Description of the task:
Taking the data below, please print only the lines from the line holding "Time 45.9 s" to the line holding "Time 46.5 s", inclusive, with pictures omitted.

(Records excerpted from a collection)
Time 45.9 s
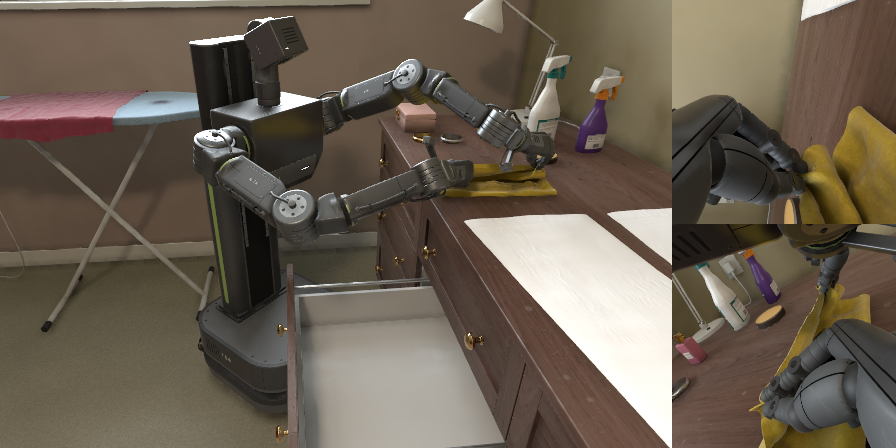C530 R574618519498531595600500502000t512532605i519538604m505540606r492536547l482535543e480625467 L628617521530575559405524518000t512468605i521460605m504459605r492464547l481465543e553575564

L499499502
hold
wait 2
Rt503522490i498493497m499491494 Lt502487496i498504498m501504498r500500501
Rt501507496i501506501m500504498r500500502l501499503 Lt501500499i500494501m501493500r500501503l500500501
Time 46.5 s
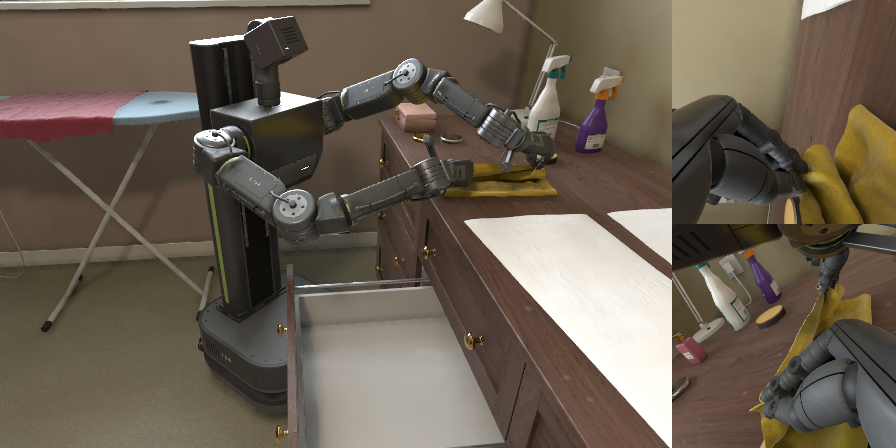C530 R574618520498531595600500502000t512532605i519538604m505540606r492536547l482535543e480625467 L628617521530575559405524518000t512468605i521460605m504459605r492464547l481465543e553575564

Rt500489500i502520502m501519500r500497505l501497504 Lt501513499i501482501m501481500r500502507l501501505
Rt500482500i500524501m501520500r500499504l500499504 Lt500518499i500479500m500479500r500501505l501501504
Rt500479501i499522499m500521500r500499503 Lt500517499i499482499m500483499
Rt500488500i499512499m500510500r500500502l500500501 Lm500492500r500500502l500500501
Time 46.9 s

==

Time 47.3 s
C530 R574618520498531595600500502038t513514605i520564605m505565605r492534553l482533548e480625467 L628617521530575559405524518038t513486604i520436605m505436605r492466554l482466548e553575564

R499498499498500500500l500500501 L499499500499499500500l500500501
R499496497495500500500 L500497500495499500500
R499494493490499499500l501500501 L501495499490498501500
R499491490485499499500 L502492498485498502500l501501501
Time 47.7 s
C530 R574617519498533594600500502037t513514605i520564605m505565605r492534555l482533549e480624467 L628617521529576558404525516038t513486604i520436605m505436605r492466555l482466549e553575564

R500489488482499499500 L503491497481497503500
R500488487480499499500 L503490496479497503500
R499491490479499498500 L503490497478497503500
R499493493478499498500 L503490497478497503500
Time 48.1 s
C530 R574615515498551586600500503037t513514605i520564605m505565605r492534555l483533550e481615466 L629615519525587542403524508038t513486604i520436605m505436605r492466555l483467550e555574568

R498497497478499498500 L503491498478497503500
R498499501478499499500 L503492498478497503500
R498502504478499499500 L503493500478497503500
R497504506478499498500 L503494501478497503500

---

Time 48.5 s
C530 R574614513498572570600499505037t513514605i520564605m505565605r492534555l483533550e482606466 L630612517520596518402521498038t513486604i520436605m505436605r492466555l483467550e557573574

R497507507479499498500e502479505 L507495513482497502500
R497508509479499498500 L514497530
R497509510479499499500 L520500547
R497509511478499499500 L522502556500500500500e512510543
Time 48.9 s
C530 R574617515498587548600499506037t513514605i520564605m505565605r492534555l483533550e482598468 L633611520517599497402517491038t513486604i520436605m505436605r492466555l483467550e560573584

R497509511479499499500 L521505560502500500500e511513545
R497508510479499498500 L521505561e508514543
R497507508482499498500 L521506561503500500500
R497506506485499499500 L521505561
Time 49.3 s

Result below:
Time 45.9 s
C530 R574618519498531595600500502000t512532605i519538604m505540606r492536547l482535543e480625467 L628617521530575559405524518000t512468605i521460605m504459605r492464547l481465543e553575564

L499499502
hold
wait 2
Rt503522490i498493497m499491494 Lt502487496i498504498m501504498r500500501
Rt501507496i501506501m500504498r500500502l501499503 Lt501500499i500494501m501493500r500501503l500500501
Time 46.5 s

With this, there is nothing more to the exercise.